Nigerian job recruitment drives kills at least 12
In Nigeria, at least 12 people died at separate recruitment drives in recent days. The drives were for positions within the Nigerian Immigration Service. At one drive in Enugu, thousands of applicants were trying to rush in to a government building to take an aptitude test before a recruiter closed the gate. The desperate stampede led to four people being killed. More than 130,000 people applied for just 1,260 jobs. Another four people were crushed in a separate stampede for jobs in Ilorin. And in Asaba (in the Niger Delta region) four job-seekers were killed while doing a fitness test that required them to run miles during the hottest portion of the day, reports the BBC. Others died during fitness tests across the nation but an exact number is not known.

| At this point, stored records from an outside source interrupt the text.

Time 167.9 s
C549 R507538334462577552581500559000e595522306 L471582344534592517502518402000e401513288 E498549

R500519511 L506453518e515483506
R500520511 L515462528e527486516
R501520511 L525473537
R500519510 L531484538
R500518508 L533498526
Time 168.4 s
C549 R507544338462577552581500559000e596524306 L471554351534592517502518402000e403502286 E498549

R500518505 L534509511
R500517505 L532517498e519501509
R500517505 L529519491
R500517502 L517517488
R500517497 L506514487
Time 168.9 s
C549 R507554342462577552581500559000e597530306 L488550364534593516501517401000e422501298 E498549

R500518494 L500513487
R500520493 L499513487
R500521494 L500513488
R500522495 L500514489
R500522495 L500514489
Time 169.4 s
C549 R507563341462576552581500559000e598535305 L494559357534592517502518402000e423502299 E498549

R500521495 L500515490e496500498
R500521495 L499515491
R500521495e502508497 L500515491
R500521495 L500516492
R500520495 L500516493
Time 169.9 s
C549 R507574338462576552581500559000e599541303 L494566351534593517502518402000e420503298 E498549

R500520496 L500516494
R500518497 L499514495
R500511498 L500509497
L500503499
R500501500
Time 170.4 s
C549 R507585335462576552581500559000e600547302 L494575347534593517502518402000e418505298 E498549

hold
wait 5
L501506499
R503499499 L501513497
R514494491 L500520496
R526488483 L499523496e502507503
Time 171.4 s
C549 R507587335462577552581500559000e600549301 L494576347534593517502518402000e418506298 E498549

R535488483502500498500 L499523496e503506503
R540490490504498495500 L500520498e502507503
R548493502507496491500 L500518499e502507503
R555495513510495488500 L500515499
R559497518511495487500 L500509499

Government jobs in the nation are sought after for the good pay and benefits in a nation where there are few good jobs for the thousands who graduate college every year. “After struggling through school, you have unemployment staring you in the face, and when you finally think succor has come to provide you with employment, the recruitment leads to your grave,” said the sister of one of the applicants killed at a recruitment in Kaduna. “That is the pathetic story of the poor in our country.” Over the last eight years, the amount of government jobs has been cut due to economic reforms. And even though the government is the country’s largest employer, most of the population depends on the informal economy to earn money, reports the BBC.

Haitian police and protesters clash at a rally
Haitian police and protesters clashed at a rally to mark the 55th birthday of ousted leader President Jean-Bertrand Aristide, reports The Associated Press. Police had set up barricades around the National Palace, but hundreds of angry protesters poured passed them anyway and were confronted by riot police with tear gas. The protest began as a small, peaceful rally about 200 people gathered around Aristide’s former home. But the number of people expanded to thousands who marched to the capital chanting, “We need Titid,” which is Aristide’s nickname. According to one of the organizers, the march was also a protest against the skyrocketing food prices. At least seven died during food protests in April. Aristide now lives in South Africa, after escaping Haiti in 2004 during a violent rebellion, for which he blames the United States. Earlier this year, 5,000 people demonstrated to mark the fourth anniversary of him being ousted, proving he still has a strong following.